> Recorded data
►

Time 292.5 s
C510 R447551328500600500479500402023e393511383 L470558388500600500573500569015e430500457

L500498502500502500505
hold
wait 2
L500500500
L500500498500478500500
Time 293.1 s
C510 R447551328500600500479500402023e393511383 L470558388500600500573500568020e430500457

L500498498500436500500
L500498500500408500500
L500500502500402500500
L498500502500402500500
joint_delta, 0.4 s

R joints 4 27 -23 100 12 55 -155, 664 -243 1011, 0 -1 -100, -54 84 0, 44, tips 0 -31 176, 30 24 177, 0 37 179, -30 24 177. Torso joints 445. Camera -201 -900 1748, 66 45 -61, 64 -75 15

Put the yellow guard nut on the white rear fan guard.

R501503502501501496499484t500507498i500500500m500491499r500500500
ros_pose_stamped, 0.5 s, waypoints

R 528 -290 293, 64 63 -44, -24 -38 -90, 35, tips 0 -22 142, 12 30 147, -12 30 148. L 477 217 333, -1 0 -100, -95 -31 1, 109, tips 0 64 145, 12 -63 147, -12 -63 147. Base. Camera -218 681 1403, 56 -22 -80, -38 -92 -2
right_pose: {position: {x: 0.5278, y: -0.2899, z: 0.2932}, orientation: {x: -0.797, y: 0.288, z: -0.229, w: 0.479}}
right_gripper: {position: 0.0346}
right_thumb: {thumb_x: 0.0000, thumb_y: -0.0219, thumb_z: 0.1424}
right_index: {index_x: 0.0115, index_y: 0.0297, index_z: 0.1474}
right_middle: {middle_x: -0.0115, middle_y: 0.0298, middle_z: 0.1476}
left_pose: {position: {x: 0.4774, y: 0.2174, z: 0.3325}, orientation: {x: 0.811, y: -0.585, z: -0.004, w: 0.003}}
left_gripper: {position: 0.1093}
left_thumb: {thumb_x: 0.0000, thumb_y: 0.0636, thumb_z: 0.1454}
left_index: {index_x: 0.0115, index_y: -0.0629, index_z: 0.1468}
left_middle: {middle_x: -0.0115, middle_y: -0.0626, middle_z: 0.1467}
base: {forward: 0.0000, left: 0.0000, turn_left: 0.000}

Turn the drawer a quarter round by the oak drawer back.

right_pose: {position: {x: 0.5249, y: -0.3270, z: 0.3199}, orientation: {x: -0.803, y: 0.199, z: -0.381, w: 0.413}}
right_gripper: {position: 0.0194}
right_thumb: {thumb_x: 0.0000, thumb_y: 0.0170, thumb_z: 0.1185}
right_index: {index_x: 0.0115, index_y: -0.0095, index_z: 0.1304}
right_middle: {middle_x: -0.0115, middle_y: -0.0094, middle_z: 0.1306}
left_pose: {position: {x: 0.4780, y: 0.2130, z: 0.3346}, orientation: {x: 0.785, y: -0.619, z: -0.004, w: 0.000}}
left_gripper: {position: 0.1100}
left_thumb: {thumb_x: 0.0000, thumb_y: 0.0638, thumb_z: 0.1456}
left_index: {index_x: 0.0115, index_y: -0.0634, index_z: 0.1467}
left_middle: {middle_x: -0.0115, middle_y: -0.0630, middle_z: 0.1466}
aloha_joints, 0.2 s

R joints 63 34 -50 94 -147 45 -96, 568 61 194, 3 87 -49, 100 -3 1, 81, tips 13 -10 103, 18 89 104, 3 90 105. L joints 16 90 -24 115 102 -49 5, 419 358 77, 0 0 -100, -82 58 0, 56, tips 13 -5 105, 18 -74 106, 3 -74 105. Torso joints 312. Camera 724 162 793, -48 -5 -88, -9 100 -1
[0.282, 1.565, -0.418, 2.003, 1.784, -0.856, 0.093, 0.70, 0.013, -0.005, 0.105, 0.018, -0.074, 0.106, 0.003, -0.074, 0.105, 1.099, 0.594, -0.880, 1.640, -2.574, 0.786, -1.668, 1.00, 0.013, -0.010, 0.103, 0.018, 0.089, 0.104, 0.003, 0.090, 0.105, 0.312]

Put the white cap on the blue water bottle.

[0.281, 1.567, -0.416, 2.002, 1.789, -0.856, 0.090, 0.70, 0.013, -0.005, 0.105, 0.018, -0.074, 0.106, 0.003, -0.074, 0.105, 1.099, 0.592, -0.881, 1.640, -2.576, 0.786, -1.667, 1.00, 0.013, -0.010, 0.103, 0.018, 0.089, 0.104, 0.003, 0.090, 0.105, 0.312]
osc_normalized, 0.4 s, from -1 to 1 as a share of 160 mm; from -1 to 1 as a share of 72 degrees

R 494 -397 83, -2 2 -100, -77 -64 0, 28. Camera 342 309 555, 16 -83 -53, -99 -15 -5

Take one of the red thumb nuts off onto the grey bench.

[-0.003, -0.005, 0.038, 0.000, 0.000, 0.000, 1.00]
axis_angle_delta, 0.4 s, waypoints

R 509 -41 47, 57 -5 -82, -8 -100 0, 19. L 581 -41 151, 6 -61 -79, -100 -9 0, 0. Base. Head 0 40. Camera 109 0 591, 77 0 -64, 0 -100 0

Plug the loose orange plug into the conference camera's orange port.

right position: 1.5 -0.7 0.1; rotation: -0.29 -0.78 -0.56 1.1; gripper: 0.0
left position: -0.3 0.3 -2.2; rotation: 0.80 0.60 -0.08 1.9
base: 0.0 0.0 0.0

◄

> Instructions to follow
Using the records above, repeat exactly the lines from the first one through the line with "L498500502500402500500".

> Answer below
Time 292.5 s
C510 R447551328500600500479500402023e393511383 L470558388500600500573500569015e430500457

L500498502500502500505
hold
wait 2
L500500500
L500500498500478500500
Time 293.1 s
C510 R447551328500600500479500402023e393511383 L470558388500600500573500568020e430500457

L500498498500436500500
L500498500500408500500
L500500502500402500500
L498500502500402500500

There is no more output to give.